Deep Roots and New Reggae at SOB’s Last Night
Signal Fire opened a roots reggae twinbill at SOB’s last night that was as much a delicious throwback to the golden age of roots reggae as it was a look at where slinky one-drop sounds might go in the future. You might assume that Wilmington, North Carolina would be a hotspot for Americana sounds – Mark Sinnis calls the place home now – but it’s actually a college town with a surprisingly eclectic music scene. Signal Fire fit the mold of current-day American roots reggae bands, but they keep the sound closer to the ground, rooted in the earth. Guitarist/singer Sean Gregory would hit his distortion pedal for a blast of fire when the smoke threatened to go out, but otherwise he and the rest of the band – bassist Cullen Seward, drummer Ken Forrest and keyboardist Carl Blackmon – kept the low-key, blue-flame vamps going, closer to the Roots Radics in the late 70s at their most purposeful. In an age when so many so-called reggae bands are really just upper-middle-class white stoners taking a stab at funky rock through a ganja haze, what Signal Fire are doing is awfully refreshing.
As is Jesse Royal. What a diversely talented band this guy has. The drummer spiced the music with unexpected rolls and tumbles, the bassist anchoring it with murderous downtuned chords and deep-channel swoops up to the top of the fretboard. The lead guitarist’s elegant, shapeshifting textures occasionally gave way to Hendrix-inspired flashes and flickers, enveloped in bubbly organ, raspy synth brass or woozily tinkling electric piano from the keyboardist.
In his resonant, melismatic baritone, Royal didn’t go straight for the romantic stuff either. He railed against 700 years of injustice and then celebrated finally being able to smoke up in peace in the night’s most wildly applauded number, Finally. Several numbers later, after he finally asked if he could play one for the ladies, he led the band through the ornate vintage 60s style soul ballad Next to You, which without the toasting could have been a Smokey Robinson hit.

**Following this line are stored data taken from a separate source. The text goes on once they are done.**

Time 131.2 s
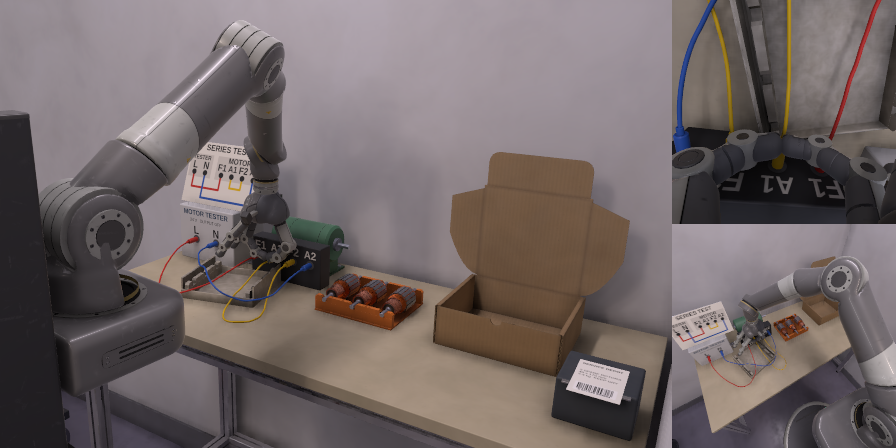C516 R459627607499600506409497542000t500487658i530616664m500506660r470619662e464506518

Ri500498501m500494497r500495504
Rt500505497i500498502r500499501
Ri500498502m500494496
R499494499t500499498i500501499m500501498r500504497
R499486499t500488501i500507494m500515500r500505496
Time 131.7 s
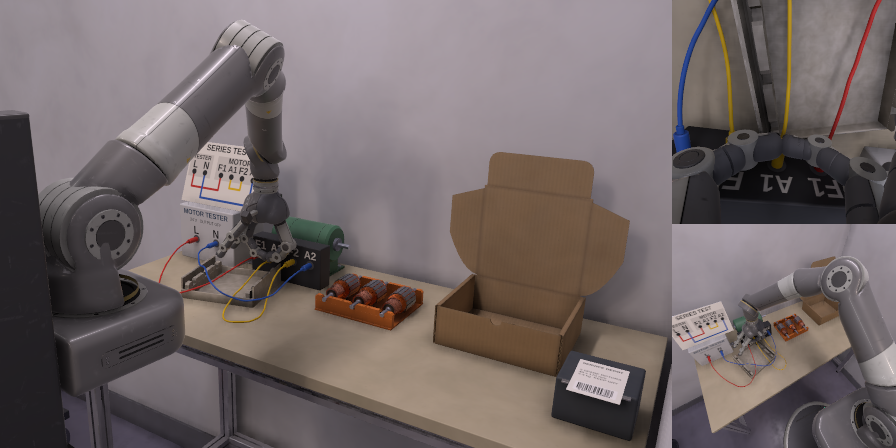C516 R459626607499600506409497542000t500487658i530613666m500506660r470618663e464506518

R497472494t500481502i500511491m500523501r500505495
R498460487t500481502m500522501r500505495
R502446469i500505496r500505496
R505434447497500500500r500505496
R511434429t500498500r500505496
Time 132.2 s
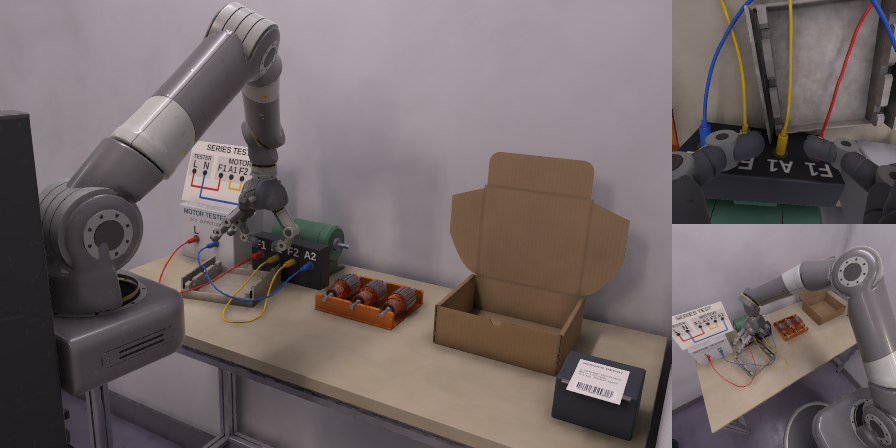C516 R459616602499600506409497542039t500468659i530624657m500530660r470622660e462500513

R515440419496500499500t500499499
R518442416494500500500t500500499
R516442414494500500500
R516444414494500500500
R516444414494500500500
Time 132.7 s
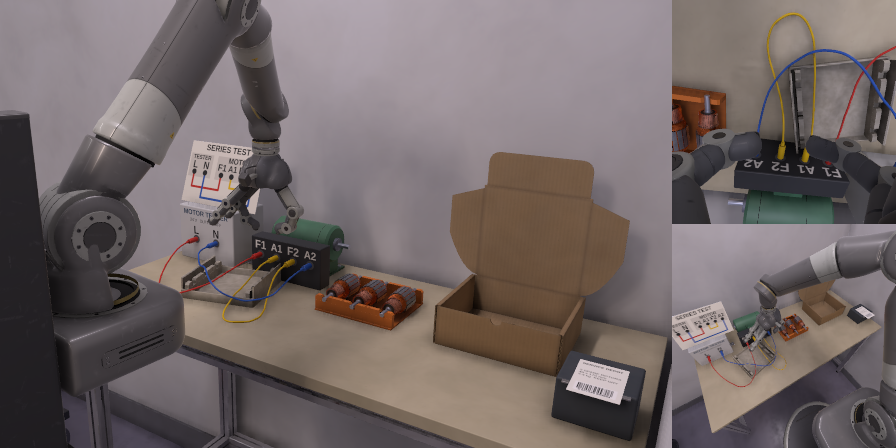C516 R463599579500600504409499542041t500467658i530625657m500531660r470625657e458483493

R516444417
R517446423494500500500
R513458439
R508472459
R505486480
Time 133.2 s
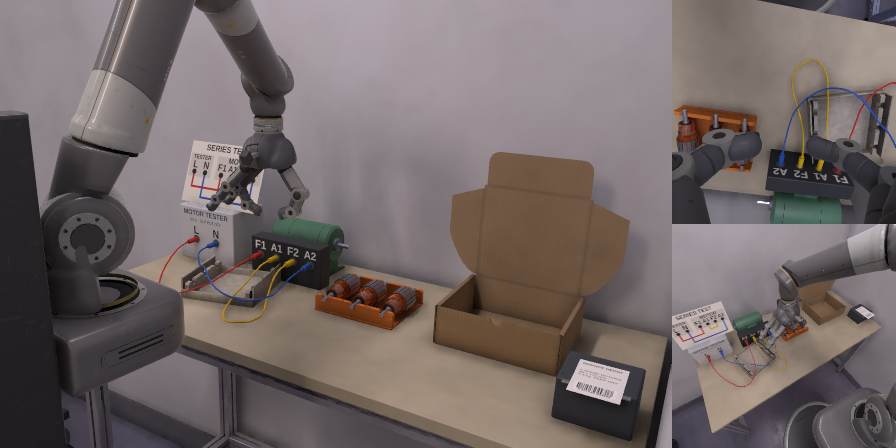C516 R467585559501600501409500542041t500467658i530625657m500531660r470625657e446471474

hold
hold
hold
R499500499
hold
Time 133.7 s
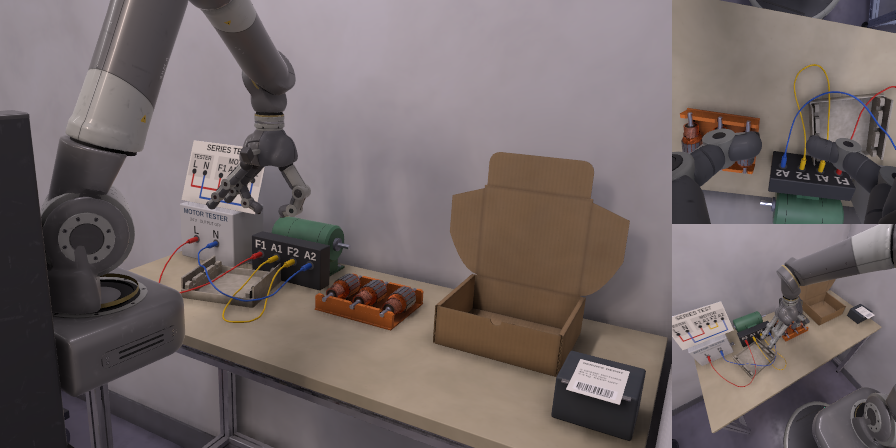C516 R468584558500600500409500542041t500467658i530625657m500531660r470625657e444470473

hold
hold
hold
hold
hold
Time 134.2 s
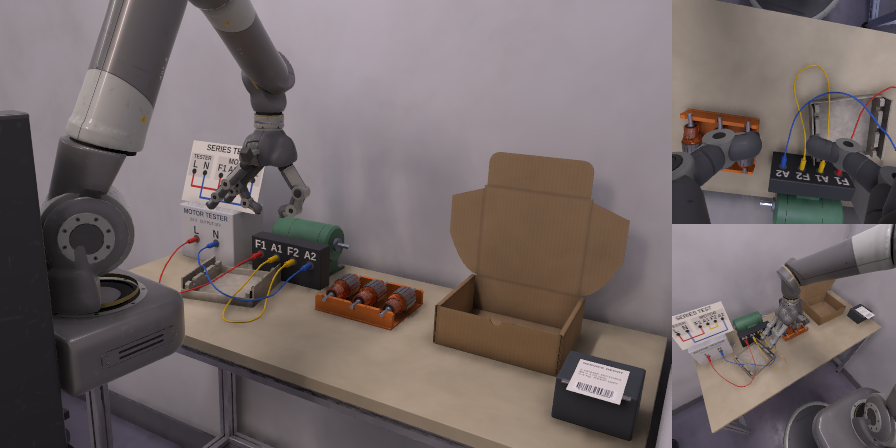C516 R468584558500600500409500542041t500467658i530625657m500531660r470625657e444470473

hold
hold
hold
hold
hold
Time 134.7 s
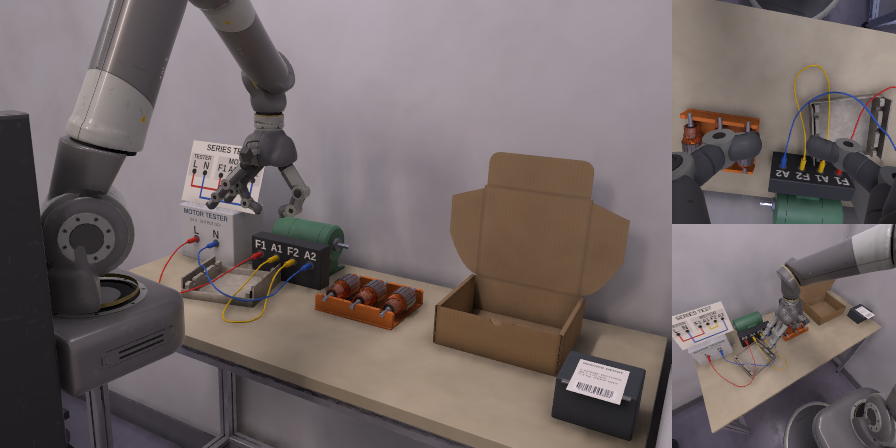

Speaking of which, there’s a lot more toasting in roots reggae lyrics than there used to beL dancehall has left a lasting mark. But Royal’s is a lot closer to Eek-a-Mouse, or Yellowman without the smut, or vintage U-Roy than, say, Elephant Man. Likewise, the band’s steady, undulating skank would have worked perfectly behind, say, Freddie McGregor forty years ago. And for all his conscious lyrics and seriousness, Royal has a sense of humor. “I feel very close to this song,” he confided midway through the set. He paused: “it’s the first single off the new album.” For people who might have left reggae behind when the first wave of classic acts from the 70s began falling off the nostalgia circuit, Royal represents Jamaica in a way that an awful lot of golden-age artists used to. Let’s hope this is a trend.